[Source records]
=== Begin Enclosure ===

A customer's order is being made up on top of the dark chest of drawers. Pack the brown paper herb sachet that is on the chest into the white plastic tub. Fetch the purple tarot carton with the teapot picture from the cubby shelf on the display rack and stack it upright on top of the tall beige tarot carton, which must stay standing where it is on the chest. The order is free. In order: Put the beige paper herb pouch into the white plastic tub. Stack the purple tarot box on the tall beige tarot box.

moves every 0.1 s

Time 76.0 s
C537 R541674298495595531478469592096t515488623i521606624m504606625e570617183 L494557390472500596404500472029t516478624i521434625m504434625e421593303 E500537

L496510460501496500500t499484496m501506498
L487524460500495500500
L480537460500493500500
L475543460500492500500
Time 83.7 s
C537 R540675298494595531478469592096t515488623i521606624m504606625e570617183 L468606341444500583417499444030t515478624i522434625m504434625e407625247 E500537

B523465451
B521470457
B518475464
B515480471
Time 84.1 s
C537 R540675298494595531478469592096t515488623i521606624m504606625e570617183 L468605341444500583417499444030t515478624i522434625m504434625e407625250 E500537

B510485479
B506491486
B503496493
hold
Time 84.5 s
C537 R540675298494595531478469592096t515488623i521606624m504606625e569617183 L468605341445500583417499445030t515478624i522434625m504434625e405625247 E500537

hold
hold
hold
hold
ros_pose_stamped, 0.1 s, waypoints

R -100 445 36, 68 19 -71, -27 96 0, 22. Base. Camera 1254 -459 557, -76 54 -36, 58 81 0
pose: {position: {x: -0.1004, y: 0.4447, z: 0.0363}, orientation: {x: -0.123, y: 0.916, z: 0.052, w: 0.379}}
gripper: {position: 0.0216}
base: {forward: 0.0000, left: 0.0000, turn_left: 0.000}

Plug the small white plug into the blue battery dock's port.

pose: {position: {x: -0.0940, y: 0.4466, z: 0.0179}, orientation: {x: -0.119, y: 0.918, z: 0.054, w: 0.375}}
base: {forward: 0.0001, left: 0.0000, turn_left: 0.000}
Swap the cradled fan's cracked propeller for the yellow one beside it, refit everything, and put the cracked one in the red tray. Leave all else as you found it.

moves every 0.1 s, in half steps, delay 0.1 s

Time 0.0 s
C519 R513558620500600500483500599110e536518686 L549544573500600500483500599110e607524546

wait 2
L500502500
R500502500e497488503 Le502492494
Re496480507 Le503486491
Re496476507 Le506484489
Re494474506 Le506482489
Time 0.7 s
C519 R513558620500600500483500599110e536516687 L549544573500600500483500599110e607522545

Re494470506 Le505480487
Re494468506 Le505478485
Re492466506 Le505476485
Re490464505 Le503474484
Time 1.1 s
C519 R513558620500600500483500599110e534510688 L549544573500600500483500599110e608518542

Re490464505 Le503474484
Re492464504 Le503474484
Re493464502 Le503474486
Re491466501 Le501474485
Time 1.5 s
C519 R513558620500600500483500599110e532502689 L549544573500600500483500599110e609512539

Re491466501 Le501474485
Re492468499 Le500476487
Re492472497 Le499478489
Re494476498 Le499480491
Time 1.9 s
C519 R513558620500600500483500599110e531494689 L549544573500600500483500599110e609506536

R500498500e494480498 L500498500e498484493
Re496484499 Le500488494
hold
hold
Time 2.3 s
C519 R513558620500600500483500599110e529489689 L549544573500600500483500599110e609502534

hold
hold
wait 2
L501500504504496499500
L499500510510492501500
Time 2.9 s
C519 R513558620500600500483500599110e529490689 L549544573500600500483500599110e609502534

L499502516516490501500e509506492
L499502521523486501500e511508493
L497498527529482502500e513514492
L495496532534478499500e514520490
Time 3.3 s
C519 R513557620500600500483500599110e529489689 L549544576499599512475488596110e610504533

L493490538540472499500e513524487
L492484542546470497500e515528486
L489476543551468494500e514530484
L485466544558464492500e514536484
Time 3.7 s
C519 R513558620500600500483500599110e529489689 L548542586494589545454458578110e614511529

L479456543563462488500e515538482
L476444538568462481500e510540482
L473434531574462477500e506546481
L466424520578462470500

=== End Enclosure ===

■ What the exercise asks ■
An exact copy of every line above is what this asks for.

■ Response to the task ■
A customer's order is being made up on top of the dark chest of drawers. Pack the brown paper herb sachet that is on the chest into the white plastic tub. Fetch the purple tarot carton with the teapot picture from the cubby shelf on the display rack and stack it upright on top of the tall beige tarot carton, which must stay standing where it is on the chest. The order is free. In order: Put the beige paper herb pouch into the white plastic tub. Stack the purple tarot box on the tall beige tarot box.

moves every 0.1 s

Time 76.0 s
C537 R541674298495595531478469592096t515488623i521606624m504606625e570617183 L494557390472500596404500472029t516478624i521434625m504434625e421593303 E500537

L496510460501496500500t499484496m501506498
L487524460500495500500
L480537460500493500500
L475543460500492500500
Time 83.7 s
C537 R540675298494595531478469592096t515488623i521606624m504606625e570617183 L468606341444500583417499444030t515478624i522434625m504434625e407625247 E500537

B523465451
B521470457
B518475464
B515480471
Time 84.1 s
C537 R540675298494595531478469592096t515488623i521606624m504606625e570617183 L468605341444500583417499444030t515478624i522434625m504434625e407625250 E500537

B510485479
B506491486
B503496493
hold
Time 84.5 s
C537 R540675298494595531478469592096t515488623i521606624m504606625e569617183 L468605341445500583417499445030t515478624i522434625m504434625e405625247 E500537

hold
hold
hold
hold
ros_pose_stamped, 0.1 s, waypoints

R -100 445 36, 68 19 -71, -27 96 0, 22. Base. Camera 1254 -459 557, -76 54 -36, 58 81 0
pose: {position: {x: -0.1004, y: 0.4447, z: 0.0363}, orientation: {x: -0.123, y: 0.916, z: 0.052, w: 0.379}}
gripper: {position: 0.0216}
base: {forward: 0.0000, left: 0.0000, turn_left: 0.000}

Plug the small white plug into the blue battery dock's port.

pose: {position: {x: -0.0940, y: 0.4466, z: 0.0179}, orientation: {x: -0.119, y: 0.918, z: 0.054, w: 0.375}}
base: {forward: 0.0001, left: 0.0000, turn_left: 0.000}
Swap the cradled fan's cracked propeller for the yellow one beside it, refit everything, and put the cracked one in the red tray. Leave all else as you found it.

moves every 0.1 s, in half steps, delay 0.1 s

Time 0.0 s
C519 R513558620500600500483500599110e536518686 L549544573500600500483500599110e607524546

wait 2
L500502500
R500502500e497488503 Le502492494
Re496480507 Le503486491
Re496476507 Le506484489
Re494474506 Le506482489
Time 0.7 s
C519 R513558620500600500483500599110e536516687 L549544573500600500483500599110e607522545

Re494470506 Le505480487
Re494468506 Le505478485
Re492466506 Le505476485
Re490464505 Le503474484
Time 1.1 s
C519 R513558620500600500483500599110e534510688 L549544573500600500483500599110e608518542

Re490464505 Le503474484
Re492464504 Le503474484
Re493464502 Le503474486
Re491466501 Le501474485
Time 1.5 s
C519 R513558620500600500483500599110e532502689 L549544573500600500483500599110e609512539

Re491466501 Le501474485
Re492468499 Le500476487
Re492472497 Le499478489
Re494476498 Le499480491
Time 1.9 s
C519 R513558620500600500483500599110e531494689 L549544573500600500483500599110e609506536

R500498500e494480498 L500498500e498484493
Re496484499 Le500488494
hold
hold
Time 2.3 s
C519 R513558620500600500483500599110e529489689 L549544573500600500483500599110e609502534

hold
hold
wait 2
L501500504504496499500
L499500510510492501500
Time 2.9 s
C519 R513558620500600500483500599110e529490689 L549544573500600500483500599110e609502534

L499502516516490501500e509506492
L499502521523486501500e511508493
L497498527529482502500e513514492
L495496532534478499500e514520490
Time 3.3 s
C519 R513557620500600500483500599110e529489689 L549544576499599512475488596110e610504533

L493490538540472499500e513524487
L492484542546470497500e515528486
L489476543551468494500e514530484
L485466544558464492500e514536484
Time 3.7 s
C519 R513558620500600500483500599110e529489689 L548542586494589545454458578110e614511529

L479456543563462488500e515538482
L476444538568462481500e510540482
L473434531574462477500e506546481
L466424520578462470500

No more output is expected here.